Pollution chimique des sols, des eaux, ou encore de l’air, destruction des réserves naturelles… Face aux pertes humaines et aux vies détruites par trois ans de conflit entre l’Ukraine et la Russie, la nature reste une “victime silencieuse”, comme l’a souligné le ministre ukrainien de l’environnement Ruslan Strilets. Toutefois, certains chiffres viennent rappeler cette réalité : les émissions de gaz à effet de serre liées à la guerre ont augmenté de 30% au cours des douze derniers mois.
Selon un rapport publié lundi 24 février par une coalition d’experts, “The Initiative on GHG Accounting of War”, le bilan carbone de l’invasion russe a atteint près de 230 millions de tonnes équivalent CO2 (MtCO2e) depuis le début du conflit. Cela équivaut aux émissions annuelles combinées de l’Autriche, de la Hongrie, de la République tchèque et de la Slovaquie, ou encore à celles de 120 millions de voitures.
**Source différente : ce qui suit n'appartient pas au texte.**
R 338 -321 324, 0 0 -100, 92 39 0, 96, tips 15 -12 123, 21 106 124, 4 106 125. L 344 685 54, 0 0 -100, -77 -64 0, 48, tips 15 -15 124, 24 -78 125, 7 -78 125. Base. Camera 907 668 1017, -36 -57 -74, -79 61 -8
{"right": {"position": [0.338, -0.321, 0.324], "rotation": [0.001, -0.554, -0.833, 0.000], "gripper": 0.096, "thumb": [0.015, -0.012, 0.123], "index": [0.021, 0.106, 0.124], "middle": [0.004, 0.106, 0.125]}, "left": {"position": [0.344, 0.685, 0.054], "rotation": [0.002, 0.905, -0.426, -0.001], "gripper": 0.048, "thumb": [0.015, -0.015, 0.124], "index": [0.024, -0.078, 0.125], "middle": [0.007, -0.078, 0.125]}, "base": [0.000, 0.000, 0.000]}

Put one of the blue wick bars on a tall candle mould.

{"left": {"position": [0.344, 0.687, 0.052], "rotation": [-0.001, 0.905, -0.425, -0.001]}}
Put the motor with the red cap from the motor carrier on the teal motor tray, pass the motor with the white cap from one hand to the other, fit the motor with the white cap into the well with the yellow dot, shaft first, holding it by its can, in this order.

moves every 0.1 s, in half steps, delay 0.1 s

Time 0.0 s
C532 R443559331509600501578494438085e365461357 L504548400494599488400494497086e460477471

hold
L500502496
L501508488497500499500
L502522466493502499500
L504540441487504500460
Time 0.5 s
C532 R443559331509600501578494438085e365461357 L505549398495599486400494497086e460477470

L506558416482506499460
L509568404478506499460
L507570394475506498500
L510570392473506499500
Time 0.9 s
Selon cette nouvelle étude, ces émissions sont majoritairement dues aux activités militaires (82 MtCO2e), notamment les véhicules lourds ou encore le béton et à l’acier utilisés pour les fortifications. À cela s’ajoute les émissions générées par la reconstruction des infrastructures et des bâtiments détruits par l’armée russe, représentant 62 MtCO2e.
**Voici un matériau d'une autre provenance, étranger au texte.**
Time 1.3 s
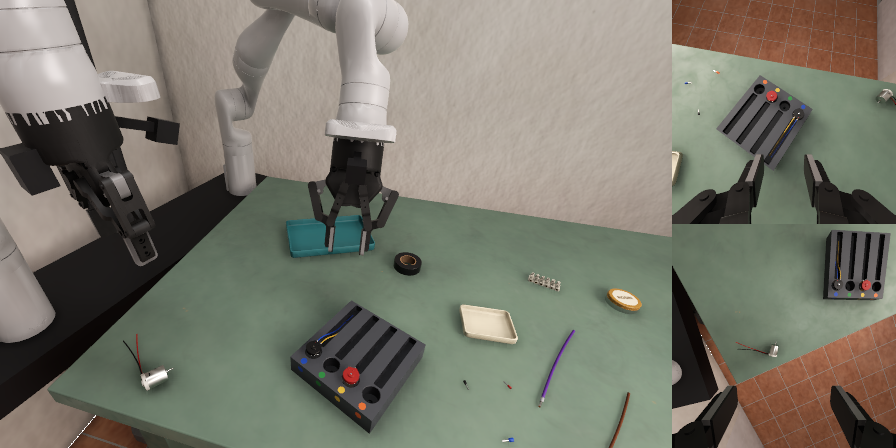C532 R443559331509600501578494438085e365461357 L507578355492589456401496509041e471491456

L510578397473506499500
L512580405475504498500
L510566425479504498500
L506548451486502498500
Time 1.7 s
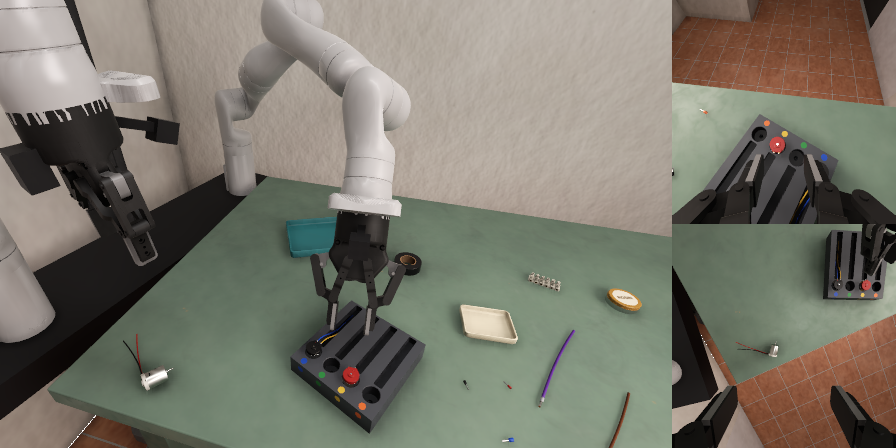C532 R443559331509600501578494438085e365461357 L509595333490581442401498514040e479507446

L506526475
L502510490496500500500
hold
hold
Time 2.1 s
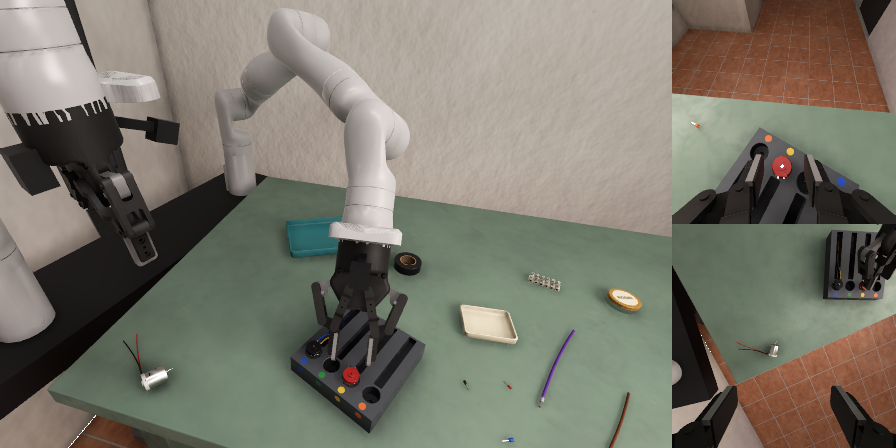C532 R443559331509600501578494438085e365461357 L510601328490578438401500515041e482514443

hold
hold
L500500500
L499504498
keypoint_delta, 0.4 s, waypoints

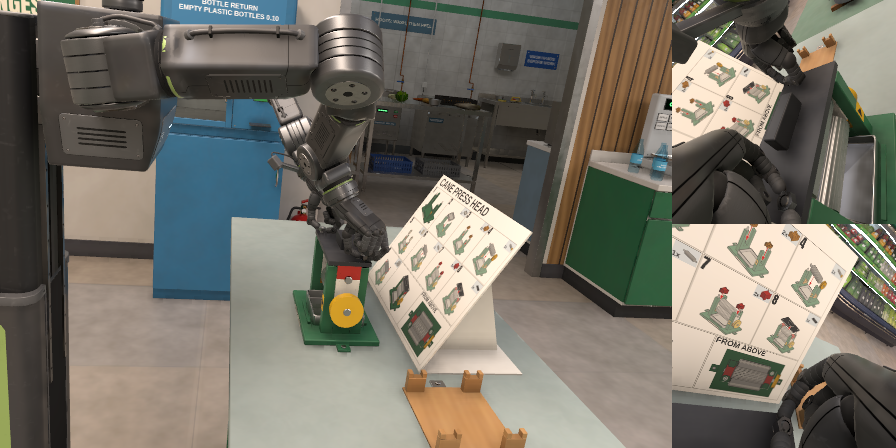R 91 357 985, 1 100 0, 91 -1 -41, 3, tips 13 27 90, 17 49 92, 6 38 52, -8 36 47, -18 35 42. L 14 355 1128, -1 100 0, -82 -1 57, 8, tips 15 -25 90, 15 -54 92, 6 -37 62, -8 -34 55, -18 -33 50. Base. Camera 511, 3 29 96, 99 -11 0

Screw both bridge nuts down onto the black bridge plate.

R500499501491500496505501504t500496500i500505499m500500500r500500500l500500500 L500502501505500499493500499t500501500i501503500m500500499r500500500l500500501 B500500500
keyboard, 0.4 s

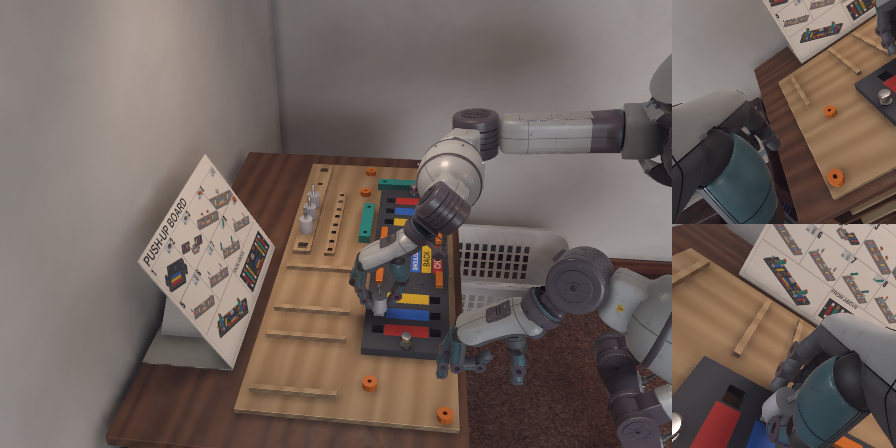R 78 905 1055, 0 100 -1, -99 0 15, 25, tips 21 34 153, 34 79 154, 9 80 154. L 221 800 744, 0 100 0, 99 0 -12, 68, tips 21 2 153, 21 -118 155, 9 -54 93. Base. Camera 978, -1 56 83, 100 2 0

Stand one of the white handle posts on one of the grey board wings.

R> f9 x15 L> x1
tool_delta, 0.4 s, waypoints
“Cercle vicieux de destruction”
Une troisième source d’émission est venue alourdir le bilan carbone : les feux de forêt. Au cours de ces douze derniers mois, la superficie brûlée a plus que doublé par rapport à la moyenne annuelle des deux années précédentes. En 2024, 92 000 hectares sont partis en fumée, contre 47 000 en 2022 et 29 000 en 2023. Les émissions ont ainsi plus que doublé, atteignant 25,8 millions de tonnes équivalent CO2, soit une augmentation de 118% par rapport à la moyenne annuelle des années précédentes. La majorité de ces incendies s’est produite sur la ligne de front ou à proximité de celle-ci.
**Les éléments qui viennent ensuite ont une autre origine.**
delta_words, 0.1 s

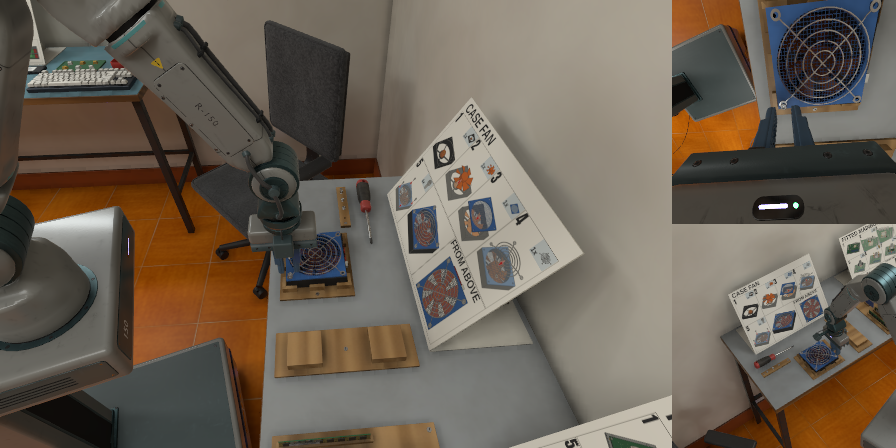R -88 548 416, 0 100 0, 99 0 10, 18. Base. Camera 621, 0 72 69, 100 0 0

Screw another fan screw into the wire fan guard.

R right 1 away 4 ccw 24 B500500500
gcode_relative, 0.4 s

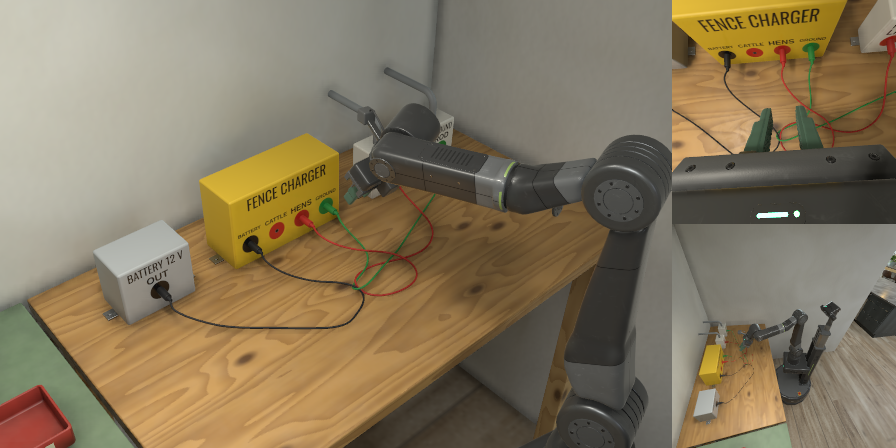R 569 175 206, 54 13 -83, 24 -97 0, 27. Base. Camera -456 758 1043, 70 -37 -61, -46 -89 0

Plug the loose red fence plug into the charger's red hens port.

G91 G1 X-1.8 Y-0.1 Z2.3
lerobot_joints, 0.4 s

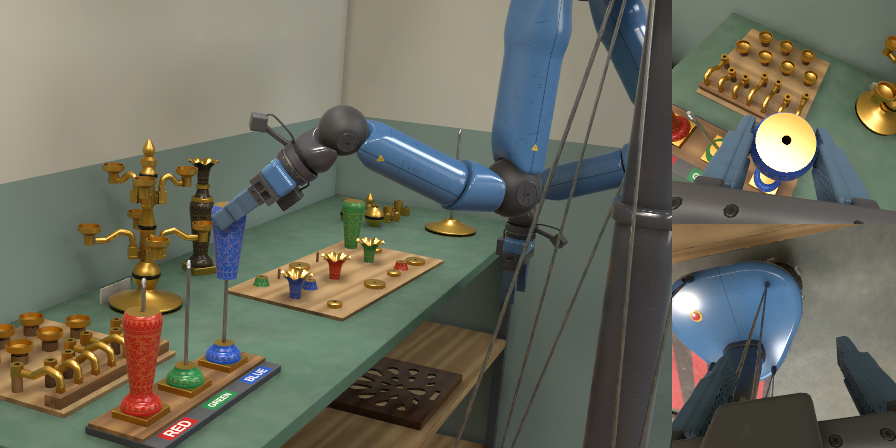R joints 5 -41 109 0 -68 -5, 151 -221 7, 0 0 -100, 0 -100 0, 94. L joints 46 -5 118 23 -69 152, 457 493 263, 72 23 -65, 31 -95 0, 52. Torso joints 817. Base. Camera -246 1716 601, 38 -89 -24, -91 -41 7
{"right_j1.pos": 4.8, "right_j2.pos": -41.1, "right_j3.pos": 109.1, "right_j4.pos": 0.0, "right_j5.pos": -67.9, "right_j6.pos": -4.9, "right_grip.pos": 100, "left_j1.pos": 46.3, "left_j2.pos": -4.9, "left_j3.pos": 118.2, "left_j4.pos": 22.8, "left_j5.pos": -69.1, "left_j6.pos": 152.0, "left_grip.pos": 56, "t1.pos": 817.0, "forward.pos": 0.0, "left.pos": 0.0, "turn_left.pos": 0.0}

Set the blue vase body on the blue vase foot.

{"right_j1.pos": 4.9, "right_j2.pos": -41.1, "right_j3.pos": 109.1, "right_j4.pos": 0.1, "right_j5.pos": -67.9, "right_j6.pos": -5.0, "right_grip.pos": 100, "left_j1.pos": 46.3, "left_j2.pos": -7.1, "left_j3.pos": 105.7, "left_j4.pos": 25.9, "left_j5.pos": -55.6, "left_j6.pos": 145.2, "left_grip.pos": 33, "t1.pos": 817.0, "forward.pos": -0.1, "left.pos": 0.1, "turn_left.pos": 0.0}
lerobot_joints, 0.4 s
“En raison des hostilités et de l’exploitation minière en cours, les pompiers ne peuvent pas atteindre la zone, de sorte qu’un début d’incendie devient beaucoup plus important et intensif et ne s’arrêtera que lorsque tous les combustibles (arbres et buissons) auront été brûlés“, explique Lennard de Klerk, co-auteur de l’étude. Néanmoins, “les incendies provoqués par des combats ont connu une augmentation notable en raison de conditions de sécheresse inhabituelles, probablement dues au réchauffement climatique“, précise ce chercheur. D’ailleurs, “on voit que le changement climatique crée les conditions propices aux incendies de forêt, que la guerre les déclenche, qu’elle provoque des émissions de carbone, ce qui accentue le changement climatique. Il s’agit d’un cercle vicieux de destruction”, ajoute-t-il.
Un coût estimé à 42 milliards d’euros
Dès le début de l’invasion par la Russie, l’Ukraine a recensé les dommages environnementaux. Près de 5 000 incidents ont ainsi été répertoriés depuis 2012, dont “plus de 2 400 crimes environnementaux”. Pour faciliter ce recensement, Kiev a lancé une application mobile, EcoZagrova, afin que chaque citoyen ukrainien puisse rapporter ce dont il est témoin, comme les feux de forêt, les marées noires, ou encore les déversements toxiques. Selon un récent rapport publié dans le “Journal of Occupational Medicine and Toxicology”, 30% du territoire ukrainien serait contaminé par des mines et des munitions non explosées.

Face à l’étendue des dégâts, Kiev entend mobiliser la communauté internationale afin que la Russie soit tenue responsable des crimes, “y compris ceux commis contre l’environnement”. Les auteurs de l’étude, publiée à l’occasion des trois ans de l’invasion de l’Ukraine par la Russie, tablent sur une addition à plus de 42 milliards d’euros. Ce montant a été calculé en appliquant le “coût social du carbone” de 185 dollars américains par tonne d’équivalent CO2. Ils demandent dans leur plaidoyer que le coût climatique de la guerre soit pris en compte dans les négociations de paix à venir. Une première dans l’histoire des conflits mondiaux.